Need Help! Z Axis OVAL

1. ## Z Axis OVAL

I am needing to order the final parts for my build and have be concerned about the length of the ball screws and linear rails I need to get...
So, I have wondered if there is a general rule of thumb in what should work with specific dimensions...
let me say here I have no CAD experience to draw this up ... I'm in school learning know...so be kind...
I know my distance from the sacrificial top surface to the bottom of the Gantry will be 6"
The Gantry thickness will be 4" high...
I failing to see the total travel I would need to get me in the ideal realm of what will be needed to order to ensure the most rigidity out of the "Z"
So, with the motor in line with the ball screw...
with a 6" + 4" = 10" 10" is 254mm (actual Ball Screw thread) + 51mm for the lock nut end + 10mm clip end = 315 total
So, a 350mm ball screw work?
250mm linear rails work?
or should I add more to both or one of them? and if so which one?
Should I figure that the (A) bottom of the "Z" (portion the spindle mounts to) come into contact with the spoil board or (B) allow for the bit, spindle nut, and portion of the motor be figured into this equation and subtracted from the OVAL length? with the (B) visually it would mean that less material below the Carriages Gantry would be needed...
All conversation on this would be appreciated ...
Paul

2. ## Re: Z Axis OVAL

Hi,
the maximum travel you can get from a linear rail is (with two cars separated by S mm, S being measured between centres of the cars):
Max Travel = total full length of rail - the length of one car - S (the distance between cars measured on centres)- a little clearance at each end, say 5mm each end for 10mm overall.

If you have a 400mm rail with a 70mm long cars and the cars separated by 200mm (centres) and 5mm clearance at each end:
Max Travel= 400 -70-200-10
=120mm

So you can see that the separation between cars is a very significant contributor to the calculation. To have the most stable axis you want the cars to have wide separation, but to get the most travel
for given length of linear rail you want the cars close together. You have to balance the two requirements.
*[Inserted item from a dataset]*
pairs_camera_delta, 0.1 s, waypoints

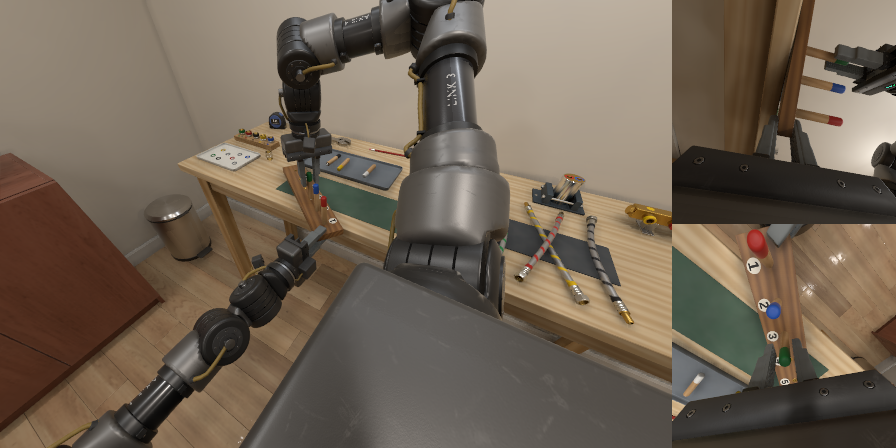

Strictly speaking the length of the threaded portion of the ballscrew less the length of the ballnut is the max travel of the ballnut. Naturally you have that a little more than the max travel of the linear axis.
It would be wise to allow a few mm either end so that te ballnut does not EVER wind off the end of the thread, so the max travel of a ballscrew is:
Max Travel = length of threaded portion of screw - the length of the ballnut - a little safety margin say 3mm at each end

Double ballnuts are desireible because they give the best control of preload and are the stiffest arrangement but are longer, and therefore require a longer (threaded portion) ballscrew for a given travel.
Short ball nuts give best travel but reduced stiffness, another balancing consideration.

From a design perspective I suggest that you decide what the overall stiffness of the machine is to be, and then work backwards from there. For instance if you are planning to have a machine to mill steel then
you will want to space the cars widely for best stability and probably want a doublenut ballscrew for stiffness. It means that you'l need long rails and ballscrews but that is what the machine requires.
If the machine is for wood and/or plastics then you can relax that a bit and save some money. What you do not want to do is try to save money but end up with a substandard machine, so decide early
want sort of stiffness you need and don't compromise on it. If you do you'll spend a swag of money and be disappointed, when for an extra 25% you could get the result you hoped for.